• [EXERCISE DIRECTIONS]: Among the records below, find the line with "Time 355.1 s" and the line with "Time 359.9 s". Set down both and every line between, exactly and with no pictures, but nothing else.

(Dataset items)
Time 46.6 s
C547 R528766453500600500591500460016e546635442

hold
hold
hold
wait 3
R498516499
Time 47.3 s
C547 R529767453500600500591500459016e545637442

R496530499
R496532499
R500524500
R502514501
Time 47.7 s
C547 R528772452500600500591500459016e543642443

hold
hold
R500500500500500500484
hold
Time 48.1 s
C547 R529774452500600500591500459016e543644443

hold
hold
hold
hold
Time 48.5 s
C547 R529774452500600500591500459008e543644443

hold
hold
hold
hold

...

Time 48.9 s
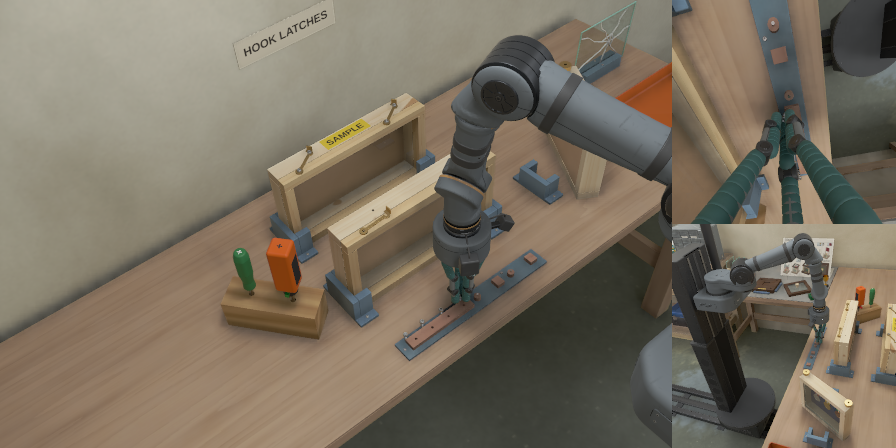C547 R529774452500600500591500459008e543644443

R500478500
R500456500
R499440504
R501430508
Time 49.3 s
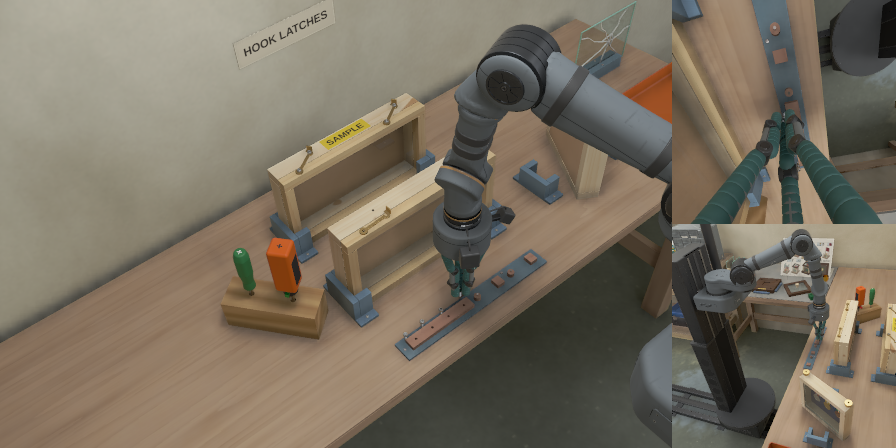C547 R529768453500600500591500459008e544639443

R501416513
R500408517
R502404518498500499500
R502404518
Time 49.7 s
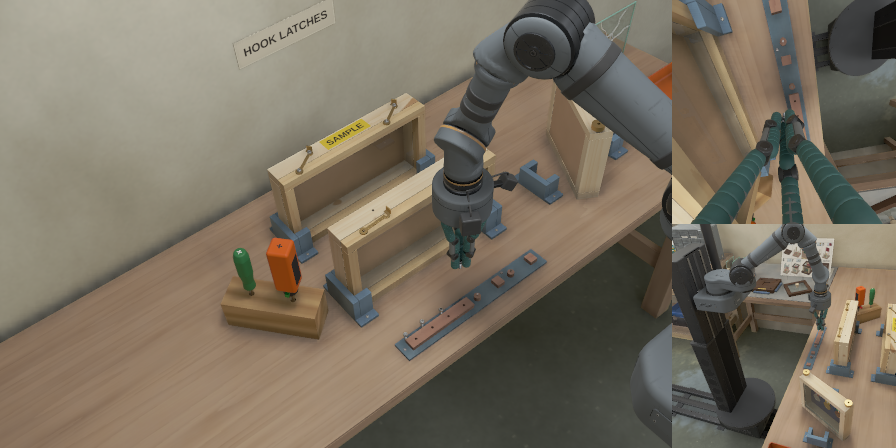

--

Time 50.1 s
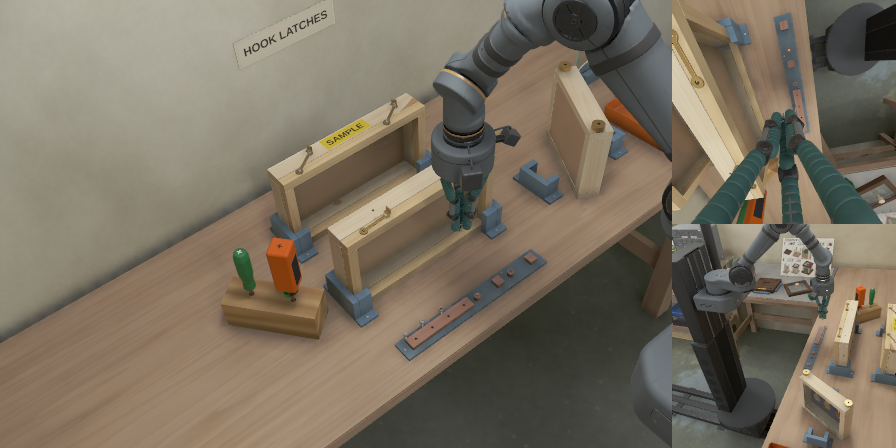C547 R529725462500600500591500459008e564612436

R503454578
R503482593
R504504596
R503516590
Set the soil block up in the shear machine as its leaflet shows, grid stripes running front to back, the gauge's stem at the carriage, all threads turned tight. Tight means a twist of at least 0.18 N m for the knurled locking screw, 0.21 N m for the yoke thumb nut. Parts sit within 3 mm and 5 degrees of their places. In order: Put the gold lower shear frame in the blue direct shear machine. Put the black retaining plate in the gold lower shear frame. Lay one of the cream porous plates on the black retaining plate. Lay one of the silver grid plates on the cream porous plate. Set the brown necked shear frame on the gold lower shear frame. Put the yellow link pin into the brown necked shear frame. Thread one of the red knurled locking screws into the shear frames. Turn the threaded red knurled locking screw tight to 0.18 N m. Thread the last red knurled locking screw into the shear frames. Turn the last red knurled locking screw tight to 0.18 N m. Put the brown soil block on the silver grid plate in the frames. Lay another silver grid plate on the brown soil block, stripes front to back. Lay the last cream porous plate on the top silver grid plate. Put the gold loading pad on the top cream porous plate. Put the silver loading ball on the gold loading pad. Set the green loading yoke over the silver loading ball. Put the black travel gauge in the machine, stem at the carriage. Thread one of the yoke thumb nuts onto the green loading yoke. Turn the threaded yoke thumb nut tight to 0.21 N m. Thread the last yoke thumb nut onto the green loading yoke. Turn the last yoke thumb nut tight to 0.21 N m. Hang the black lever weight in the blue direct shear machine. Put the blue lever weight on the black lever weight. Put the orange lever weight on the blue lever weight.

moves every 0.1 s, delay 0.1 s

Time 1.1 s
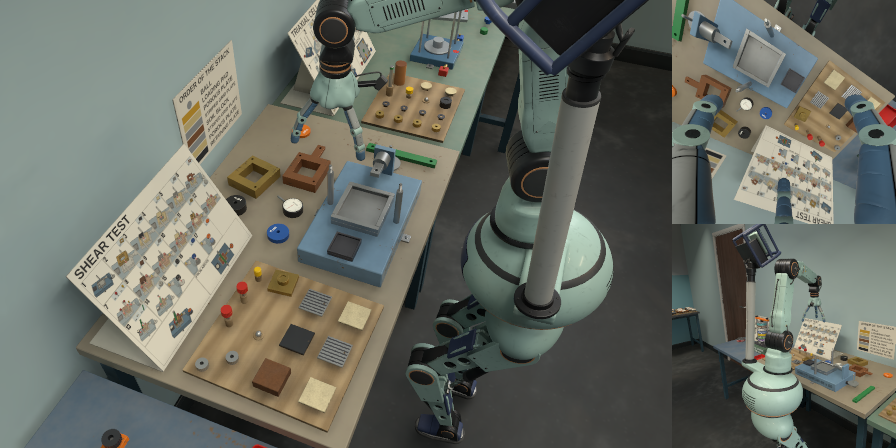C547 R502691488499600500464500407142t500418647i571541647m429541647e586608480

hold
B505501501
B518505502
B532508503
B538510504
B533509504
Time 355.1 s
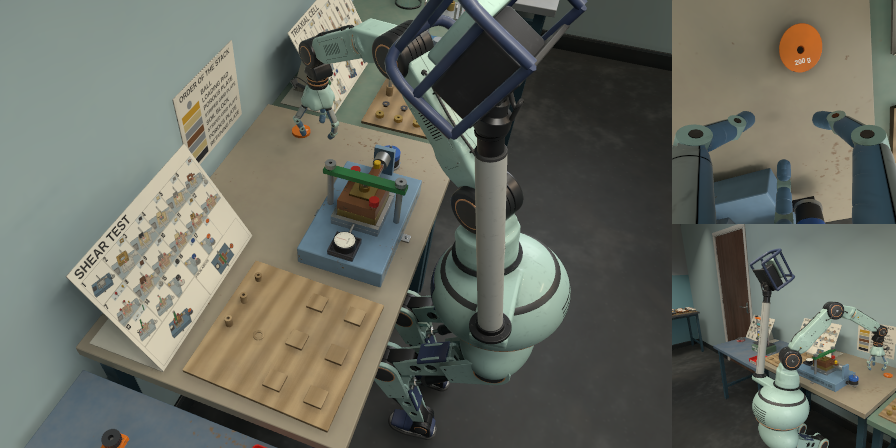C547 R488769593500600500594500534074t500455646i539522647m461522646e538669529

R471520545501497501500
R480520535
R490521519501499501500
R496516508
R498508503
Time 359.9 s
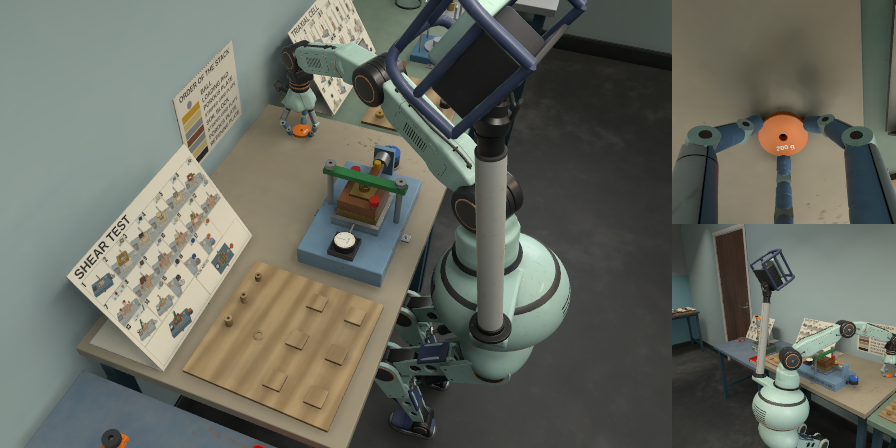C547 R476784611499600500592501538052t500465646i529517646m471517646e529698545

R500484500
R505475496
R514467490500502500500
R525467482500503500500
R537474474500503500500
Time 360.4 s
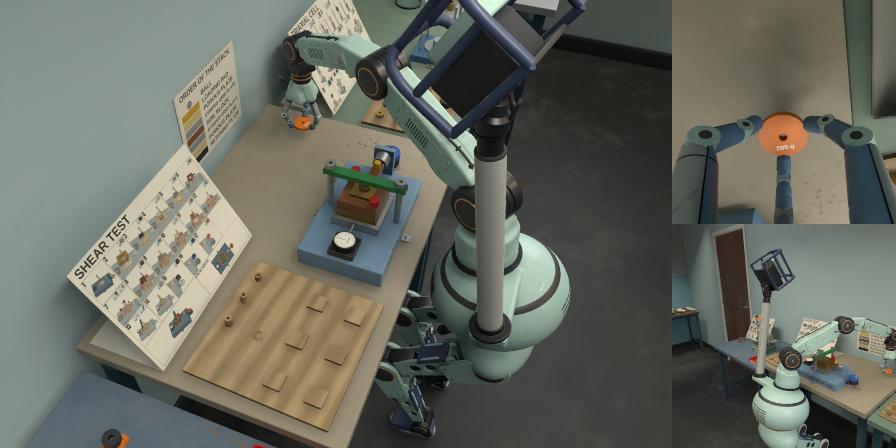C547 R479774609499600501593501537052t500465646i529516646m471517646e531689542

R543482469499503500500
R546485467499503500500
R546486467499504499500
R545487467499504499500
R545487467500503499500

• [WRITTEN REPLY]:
Time 355.1 s
C547 R488769593500600500594500534074t500455646i539522647m461522646e538669529

R471520545501497501500
R480520535
R490521519501499501500
R496516508
R498508503
Time 359.9 s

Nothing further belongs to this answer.